Jakarta – Dalam upaya memperkuat kemandirian energi nasional sekaligus mempercepat transisi menuju energi bersih, PT PLN (Persero) melalui anak usahanya, PT PLN Energi Primer Indonesia (PLN EPI), memulai pembangunan infrastruktur gasifikasi di Pulau Nias, Sumatra Utara. Proyek ini secara resmi dimulai melalui seremoni peletakan batu pertama (groundbreaking) di area Pembangkit Listrik Tenaga Mesin Gas (PLTMG) Nias, menandai tonggak penting dalam perjalanan Indonesia menuju sistem energi yang lebih berkelanjutan dan mandiri.
Gasifikasi untuk Kedaulatan Energi Nasional
Gasifikasi yang diterapkan di PLTMG Nias bukan hanya bertujuan menyediakan sumber energi bersih dan efisien, namun juga sebagai strategi nasional dalam mengurangi ketergantungan terhadap impor bahan bakar minyak (BBM). Ini sejalan dengan visi Presiden Prabowo Subianto dalam menciptakan ketahanan dan kedaulatan energi nasional.
Direktur Jenderal Ketenagalistrikan Kementerian Energi dan Sumber Daya Mineral (ESDM), Jisman P. Hutajulu, menyampaikan bahwa proyek gasifikasi di Nias bukanlah proyek biasa. Ia menyebutnya sebagai bagian integral dari strategi ketahanan energi Indonesia yang menyentuh dimensi ekonomi, sosial, dan lingkungan.
“Gasifikasi di PLTMG Nias bukan sekadar menyediakan listrik yang andal dan terjangkau, tetapi juga mendukung penguatan ekonomi lokal dan ketahanan energi nasional,” tegas Jisman.
Jisman juga menambahkan bahwa proyek ini merupakan bagian dari pengembangan enam klaster gasifikasi nasional, meliputi wilayah Nias, Sulawesi-Maluku, Nusa Tenggara, Papua Utara, Papua Selatan, dan Kalimantan. Tujuannya adalah mempercepat pemerataan energi bersih di daerah terpencil serta memperkuat struktur jaringan listrik nasional yang berkelanjutan.
Simbol Sinergi dan Akselerasi Pembangunan Daerah
Direktur Utama PLN, Darmawan Prasodjo, menegaskan bahwa pembangunan gasifikasi ini menjadi wujud nyata dari kerja sama lintas sektor, termasuk lembaga pemerintah dan swasta, untuk mewujudkan ekosistem energi yang hijau dan inklusif.
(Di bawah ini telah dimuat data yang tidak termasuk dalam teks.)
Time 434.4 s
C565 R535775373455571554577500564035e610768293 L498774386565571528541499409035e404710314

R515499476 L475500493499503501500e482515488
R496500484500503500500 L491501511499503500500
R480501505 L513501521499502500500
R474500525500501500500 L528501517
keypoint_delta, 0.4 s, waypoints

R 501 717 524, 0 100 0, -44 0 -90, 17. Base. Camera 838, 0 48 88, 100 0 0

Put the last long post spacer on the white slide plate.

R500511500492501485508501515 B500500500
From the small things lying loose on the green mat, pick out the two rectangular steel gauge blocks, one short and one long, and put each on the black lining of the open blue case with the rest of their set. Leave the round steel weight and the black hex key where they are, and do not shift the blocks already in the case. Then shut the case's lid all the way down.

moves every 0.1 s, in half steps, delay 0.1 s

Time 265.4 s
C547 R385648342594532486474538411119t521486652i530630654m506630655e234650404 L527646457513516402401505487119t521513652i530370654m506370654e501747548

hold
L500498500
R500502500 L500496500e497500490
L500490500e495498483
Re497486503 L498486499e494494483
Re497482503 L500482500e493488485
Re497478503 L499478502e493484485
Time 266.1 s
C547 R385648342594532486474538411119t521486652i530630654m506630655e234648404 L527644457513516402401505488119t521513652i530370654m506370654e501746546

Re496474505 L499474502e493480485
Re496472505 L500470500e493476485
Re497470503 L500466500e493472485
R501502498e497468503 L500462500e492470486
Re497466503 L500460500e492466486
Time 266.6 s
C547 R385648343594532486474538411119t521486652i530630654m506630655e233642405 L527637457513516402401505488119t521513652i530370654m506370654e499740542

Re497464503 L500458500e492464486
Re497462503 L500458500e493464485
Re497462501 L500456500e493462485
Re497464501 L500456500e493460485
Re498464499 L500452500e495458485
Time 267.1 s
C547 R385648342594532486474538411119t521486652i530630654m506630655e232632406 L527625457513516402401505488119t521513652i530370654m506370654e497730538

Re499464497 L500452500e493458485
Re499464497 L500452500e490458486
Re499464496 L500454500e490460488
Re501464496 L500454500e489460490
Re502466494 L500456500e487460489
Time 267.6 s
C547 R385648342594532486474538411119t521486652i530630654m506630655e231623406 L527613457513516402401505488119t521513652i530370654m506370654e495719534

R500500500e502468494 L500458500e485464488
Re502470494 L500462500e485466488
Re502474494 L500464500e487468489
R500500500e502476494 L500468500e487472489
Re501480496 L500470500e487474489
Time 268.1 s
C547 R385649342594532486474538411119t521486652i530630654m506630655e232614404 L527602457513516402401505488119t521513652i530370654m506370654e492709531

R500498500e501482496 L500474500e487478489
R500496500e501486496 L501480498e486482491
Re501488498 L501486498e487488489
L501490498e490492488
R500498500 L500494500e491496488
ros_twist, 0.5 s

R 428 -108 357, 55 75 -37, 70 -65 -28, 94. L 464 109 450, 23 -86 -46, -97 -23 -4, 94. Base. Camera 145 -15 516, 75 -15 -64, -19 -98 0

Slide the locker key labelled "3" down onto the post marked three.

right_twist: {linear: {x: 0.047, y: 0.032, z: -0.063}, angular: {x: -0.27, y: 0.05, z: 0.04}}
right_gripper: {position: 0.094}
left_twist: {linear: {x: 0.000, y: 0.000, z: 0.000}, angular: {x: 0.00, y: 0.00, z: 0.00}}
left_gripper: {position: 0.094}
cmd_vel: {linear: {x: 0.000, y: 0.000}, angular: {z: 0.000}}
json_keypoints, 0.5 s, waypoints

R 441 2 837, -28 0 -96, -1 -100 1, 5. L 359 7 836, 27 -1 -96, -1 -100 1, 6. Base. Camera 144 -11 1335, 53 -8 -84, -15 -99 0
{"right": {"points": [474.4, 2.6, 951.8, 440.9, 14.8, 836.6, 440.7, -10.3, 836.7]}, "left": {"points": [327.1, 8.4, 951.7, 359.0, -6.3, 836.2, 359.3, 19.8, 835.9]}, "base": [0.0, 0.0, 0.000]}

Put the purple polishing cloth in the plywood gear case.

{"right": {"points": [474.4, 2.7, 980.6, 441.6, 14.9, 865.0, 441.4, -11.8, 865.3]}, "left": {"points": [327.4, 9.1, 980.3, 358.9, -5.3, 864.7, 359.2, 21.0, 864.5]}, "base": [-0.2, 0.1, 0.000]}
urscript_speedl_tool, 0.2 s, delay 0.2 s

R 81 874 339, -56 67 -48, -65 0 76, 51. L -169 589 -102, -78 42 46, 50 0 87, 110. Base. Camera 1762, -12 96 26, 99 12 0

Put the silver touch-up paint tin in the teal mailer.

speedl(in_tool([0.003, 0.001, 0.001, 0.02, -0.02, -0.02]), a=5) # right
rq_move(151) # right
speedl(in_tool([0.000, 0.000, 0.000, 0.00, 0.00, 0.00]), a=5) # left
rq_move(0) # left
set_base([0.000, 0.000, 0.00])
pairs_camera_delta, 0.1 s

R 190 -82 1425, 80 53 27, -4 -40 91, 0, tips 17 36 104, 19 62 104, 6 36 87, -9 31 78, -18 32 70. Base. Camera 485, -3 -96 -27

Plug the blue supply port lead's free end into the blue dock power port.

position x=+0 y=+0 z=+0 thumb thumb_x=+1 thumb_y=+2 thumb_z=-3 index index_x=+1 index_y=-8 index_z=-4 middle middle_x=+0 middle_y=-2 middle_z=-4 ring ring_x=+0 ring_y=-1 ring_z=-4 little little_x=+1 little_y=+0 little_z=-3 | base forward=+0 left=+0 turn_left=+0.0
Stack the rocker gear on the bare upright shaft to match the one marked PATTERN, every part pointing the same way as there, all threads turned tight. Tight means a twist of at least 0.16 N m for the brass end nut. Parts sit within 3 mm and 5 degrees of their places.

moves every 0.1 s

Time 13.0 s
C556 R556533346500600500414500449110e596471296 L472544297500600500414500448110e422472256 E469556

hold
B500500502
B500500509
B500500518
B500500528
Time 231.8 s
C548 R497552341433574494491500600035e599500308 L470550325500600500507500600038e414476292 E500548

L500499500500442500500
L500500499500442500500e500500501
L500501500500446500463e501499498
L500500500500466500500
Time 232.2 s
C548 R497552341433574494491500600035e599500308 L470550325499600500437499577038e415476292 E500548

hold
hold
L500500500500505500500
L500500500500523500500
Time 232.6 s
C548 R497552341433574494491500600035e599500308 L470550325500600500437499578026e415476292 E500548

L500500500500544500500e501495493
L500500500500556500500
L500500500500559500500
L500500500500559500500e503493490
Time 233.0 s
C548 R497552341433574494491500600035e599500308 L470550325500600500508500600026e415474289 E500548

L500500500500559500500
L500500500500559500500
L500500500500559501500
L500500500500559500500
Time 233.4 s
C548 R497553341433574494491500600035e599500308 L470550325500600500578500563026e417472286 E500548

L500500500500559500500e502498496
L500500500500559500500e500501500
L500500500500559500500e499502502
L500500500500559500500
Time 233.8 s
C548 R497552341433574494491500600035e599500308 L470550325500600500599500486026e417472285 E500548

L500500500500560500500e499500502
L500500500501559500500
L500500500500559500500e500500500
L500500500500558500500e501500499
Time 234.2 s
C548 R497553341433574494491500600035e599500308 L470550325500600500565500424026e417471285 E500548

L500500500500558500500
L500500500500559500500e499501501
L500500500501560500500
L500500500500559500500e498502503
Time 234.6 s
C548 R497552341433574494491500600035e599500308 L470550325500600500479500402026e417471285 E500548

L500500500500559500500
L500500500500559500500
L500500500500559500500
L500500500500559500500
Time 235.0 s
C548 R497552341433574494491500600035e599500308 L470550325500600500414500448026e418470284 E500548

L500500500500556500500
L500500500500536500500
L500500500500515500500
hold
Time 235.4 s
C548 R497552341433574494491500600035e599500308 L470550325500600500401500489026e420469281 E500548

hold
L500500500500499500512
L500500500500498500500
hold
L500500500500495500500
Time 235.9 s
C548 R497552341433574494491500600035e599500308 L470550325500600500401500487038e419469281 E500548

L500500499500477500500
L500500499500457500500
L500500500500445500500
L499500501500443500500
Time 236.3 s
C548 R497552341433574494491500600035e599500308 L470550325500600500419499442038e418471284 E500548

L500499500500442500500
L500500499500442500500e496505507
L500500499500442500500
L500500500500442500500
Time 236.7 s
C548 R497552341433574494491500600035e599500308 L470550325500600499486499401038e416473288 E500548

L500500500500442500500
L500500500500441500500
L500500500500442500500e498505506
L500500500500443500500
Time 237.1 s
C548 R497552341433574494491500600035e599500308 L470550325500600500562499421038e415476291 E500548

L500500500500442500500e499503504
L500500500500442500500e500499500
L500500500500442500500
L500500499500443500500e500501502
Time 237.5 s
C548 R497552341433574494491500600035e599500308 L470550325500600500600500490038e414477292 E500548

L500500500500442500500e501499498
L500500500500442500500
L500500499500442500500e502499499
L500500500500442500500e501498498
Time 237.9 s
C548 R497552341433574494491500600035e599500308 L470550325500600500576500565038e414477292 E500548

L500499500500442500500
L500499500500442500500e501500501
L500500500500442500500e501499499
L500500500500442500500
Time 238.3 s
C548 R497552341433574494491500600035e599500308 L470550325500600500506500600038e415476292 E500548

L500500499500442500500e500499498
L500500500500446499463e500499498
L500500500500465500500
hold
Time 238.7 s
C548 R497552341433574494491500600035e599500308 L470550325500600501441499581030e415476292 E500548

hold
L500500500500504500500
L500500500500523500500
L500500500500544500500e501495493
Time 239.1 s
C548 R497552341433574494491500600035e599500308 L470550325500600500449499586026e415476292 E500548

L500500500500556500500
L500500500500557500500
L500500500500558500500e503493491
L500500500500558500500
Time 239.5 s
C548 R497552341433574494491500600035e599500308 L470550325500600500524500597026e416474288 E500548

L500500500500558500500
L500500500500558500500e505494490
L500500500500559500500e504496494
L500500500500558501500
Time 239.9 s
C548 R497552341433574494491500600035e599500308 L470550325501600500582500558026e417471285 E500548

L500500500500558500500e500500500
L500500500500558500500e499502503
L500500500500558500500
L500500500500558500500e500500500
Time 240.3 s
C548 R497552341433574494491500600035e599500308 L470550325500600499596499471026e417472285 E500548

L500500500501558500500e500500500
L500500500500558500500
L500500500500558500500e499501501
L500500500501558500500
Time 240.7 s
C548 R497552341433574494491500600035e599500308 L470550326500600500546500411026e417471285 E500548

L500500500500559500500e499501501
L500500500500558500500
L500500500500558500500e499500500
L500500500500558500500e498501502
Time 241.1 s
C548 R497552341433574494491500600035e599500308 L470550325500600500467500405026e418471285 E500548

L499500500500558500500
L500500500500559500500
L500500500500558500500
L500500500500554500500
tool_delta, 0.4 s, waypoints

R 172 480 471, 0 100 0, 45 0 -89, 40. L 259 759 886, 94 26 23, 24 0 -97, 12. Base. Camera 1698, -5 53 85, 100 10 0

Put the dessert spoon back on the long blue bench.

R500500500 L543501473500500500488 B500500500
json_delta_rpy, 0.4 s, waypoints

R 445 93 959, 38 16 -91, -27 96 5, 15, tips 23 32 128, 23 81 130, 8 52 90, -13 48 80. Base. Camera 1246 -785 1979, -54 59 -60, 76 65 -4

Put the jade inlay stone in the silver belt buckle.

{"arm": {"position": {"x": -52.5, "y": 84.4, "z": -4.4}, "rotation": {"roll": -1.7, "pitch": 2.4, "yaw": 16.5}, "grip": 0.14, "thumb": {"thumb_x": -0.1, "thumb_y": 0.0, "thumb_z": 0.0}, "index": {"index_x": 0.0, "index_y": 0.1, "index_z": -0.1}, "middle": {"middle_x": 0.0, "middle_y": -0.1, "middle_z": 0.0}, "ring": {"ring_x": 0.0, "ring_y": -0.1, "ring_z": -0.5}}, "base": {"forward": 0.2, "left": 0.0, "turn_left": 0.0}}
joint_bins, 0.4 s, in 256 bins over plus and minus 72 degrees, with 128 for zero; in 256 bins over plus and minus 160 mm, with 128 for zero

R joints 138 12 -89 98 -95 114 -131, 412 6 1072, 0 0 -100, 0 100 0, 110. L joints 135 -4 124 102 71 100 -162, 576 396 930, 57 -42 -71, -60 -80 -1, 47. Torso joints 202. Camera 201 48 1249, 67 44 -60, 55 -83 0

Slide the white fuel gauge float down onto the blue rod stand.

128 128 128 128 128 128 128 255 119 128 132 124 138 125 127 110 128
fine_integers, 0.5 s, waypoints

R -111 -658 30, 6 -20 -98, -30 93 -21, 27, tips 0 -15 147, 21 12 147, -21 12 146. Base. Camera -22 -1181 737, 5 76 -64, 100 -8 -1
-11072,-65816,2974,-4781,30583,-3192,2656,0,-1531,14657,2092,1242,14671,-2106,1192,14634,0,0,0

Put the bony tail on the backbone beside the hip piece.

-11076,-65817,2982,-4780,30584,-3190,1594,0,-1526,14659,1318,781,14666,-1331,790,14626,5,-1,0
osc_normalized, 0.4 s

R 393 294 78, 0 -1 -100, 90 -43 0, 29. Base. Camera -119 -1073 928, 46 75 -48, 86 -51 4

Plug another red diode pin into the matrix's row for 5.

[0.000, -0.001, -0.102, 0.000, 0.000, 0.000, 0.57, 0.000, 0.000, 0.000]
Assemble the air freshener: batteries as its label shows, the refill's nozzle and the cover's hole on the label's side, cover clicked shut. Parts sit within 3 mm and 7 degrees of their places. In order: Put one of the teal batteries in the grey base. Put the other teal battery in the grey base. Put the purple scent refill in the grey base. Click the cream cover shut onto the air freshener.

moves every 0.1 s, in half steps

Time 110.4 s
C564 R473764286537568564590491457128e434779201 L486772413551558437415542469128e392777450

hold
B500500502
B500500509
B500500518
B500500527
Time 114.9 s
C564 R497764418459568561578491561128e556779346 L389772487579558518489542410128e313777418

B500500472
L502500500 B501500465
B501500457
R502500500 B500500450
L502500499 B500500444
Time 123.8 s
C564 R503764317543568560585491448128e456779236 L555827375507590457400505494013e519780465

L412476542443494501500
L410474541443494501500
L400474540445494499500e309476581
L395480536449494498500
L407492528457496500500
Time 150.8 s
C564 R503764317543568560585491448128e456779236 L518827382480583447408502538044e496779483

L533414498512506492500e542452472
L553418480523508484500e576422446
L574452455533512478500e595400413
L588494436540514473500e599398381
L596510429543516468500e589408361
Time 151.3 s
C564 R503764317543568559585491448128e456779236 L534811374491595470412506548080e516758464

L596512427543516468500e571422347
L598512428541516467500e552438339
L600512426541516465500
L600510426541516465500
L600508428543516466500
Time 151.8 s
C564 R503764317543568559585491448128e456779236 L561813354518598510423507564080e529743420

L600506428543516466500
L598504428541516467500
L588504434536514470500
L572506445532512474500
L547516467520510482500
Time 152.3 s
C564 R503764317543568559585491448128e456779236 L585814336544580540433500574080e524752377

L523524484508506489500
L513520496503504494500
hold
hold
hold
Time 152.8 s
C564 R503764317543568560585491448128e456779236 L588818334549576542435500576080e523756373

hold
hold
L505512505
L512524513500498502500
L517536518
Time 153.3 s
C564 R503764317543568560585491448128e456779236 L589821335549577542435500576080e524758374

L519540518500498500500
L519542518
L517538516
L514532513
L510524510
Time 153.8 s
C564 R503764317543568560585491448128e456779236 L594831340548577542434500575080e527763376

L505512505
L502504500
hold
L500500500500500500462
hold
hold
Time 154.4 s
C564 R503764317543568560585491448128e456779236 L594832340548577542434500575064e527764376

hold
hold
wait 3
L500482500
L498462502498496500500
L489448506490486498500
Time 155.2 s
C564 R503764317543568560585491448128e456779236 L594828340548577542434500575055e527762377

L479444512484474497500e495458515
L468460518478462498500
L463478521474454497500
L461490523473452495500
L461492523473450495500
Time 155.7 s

“Kami tak hanya membangun infrastruktur energi, tapi juga membuka peluang ekonomi baru dan lapangan kerja yang berdampak langsung kepada masyarakat,” jelas Darmawan.
Potensi cadangan daya sistem kelistrikan Nias saat ini mencapai 20 megawatt (MW), atau sekitar 43% dari beban puncak. Hal ini menciptakan ruang pengembangan yang luas untuk sektor-sektor strategis seperti perikanan, pariwisata, serta Usaha Mikro, Kecil, dan Menengah (UMKM), yang dapat semakin berkembang dengan dukungan pasokan listrik yang stabil dan bersih.
Tak hanya dari sisi ekonomi, PLN memperkirakan bahwa efisiensi operasional yang dihasilkan dari penggunaan gas sebagai bahan bakar bisa mencapai Rp72,4 miliar per tahun pada tahap awal. Jika kapasitas penuh telah dicapai, efisiensi dapat meningkat hingga Rp153 miliar per tahun—sebuah pencapaian yang akan berdampak langsung pada biaya operasional dan tarif energi yang lebih terjangkau.
Infrastruktur Energi Modern dan Rendah Emisi
Dalam pelaksanaannya, proyek ini dilengkapi dengan infrastruktur penunjang modern yang mengedepankan prinsip ramah lingkungan. Direktur Utama PLN EPI, Rakhmad Dewanto, menyebutkan bahwa proyek ini mencakup pembangunan tangki penyimpanan Liquefied Natural Gas (LNG) berkapasitas 3.000 meter kubik serta sistem regasifikasi dengan kapasitas 13 juta standar kaki kubik per hari (MMSCFD).
“Fasilitas ini menopang operasional awal PLTMG sebesar 35 MW, dengan target peningkatan kapasitas menjadi 59 MW di masa mendatang,” ujar Rakhmad.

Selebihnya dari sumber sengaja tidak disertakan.